一般的には、以下のような症状がみられます。
- 排便困難
- 出血
- 排便ポーズを繰り返す
放置すれば、直腸の粘膜が乾燥して壊死しかねません。軽度の場合は押し戻すことが可能ですが、壊死している場合や再発性の場合は外科的手術をすることもあります。
大腸炎
大腸炎とは、細菌感染など何らかの原因で大腸に炎症が起きている状態です。
一般的に以下のような症状がみられます。
- 頻回の排便
- 下痢や軟便
- 出血
- 排便ポーズを繰り返す
症状が長引くと食欲や元気の低下にもつながりかねません。出血が続く、便の臭いが強いと感じる場合は、早めに動物病院を受診しましょう。
寄生虫
猫によくみられる寄生虫は、回虫や瓜実条虫です。例えば、猫の肛門や糞便上に白い粒がみられる場合は条虫症が疑われます。

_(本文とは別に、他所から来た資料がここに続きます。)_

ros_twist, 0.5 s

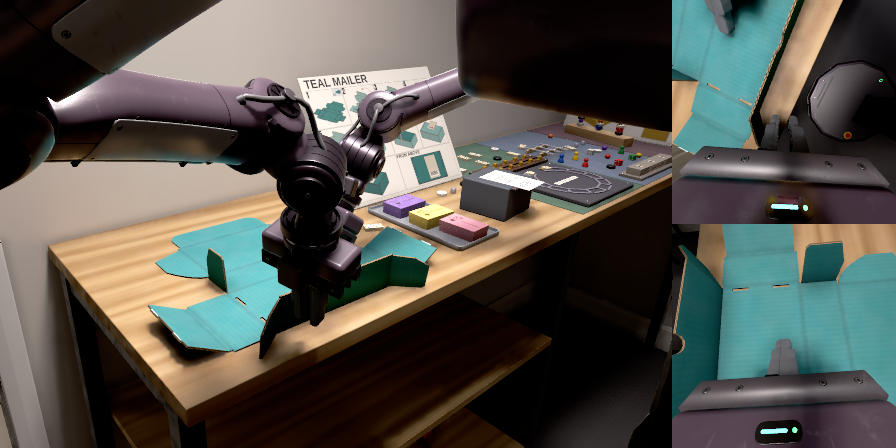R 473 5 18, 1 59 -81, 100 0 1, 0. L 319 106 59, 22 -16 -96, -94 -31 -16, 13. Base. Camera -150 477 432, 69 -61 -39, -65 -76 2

成猫では無症状の場合も多く、命にかかわる病気ではないものの、稀に下痢や嘔吐などの症状が生じます。
駆虫薬で駆除できるため、寄生虫が疑われる場合は獣医師に相談しましょう。
まとめ│猫のおしりで心配な症状は動物病院へ
猫のおしりが臭い場合、一時的なものであれば肛門腺の分泌液が主な原因です。
肛門腺トラブルを引き起こさないよう、1ヶ月に1回ほどのペースで肛門腺を絞りましょう。
肛門腺絞りの方法は以下のとおりです。
- しっぽを片手で持ち上げる
- もう片方の手の親指と人差し指で肛門腺を確認する
- 肛門に向かって押し上げるように絞る
一方で、おしりの臭いが続く場合は細菌性膀胱炎や子宮蓄膿症など病気のサインの可能性もあります。猫の行動に異変を感じる場合は、早めに獣医師に相談しましょう。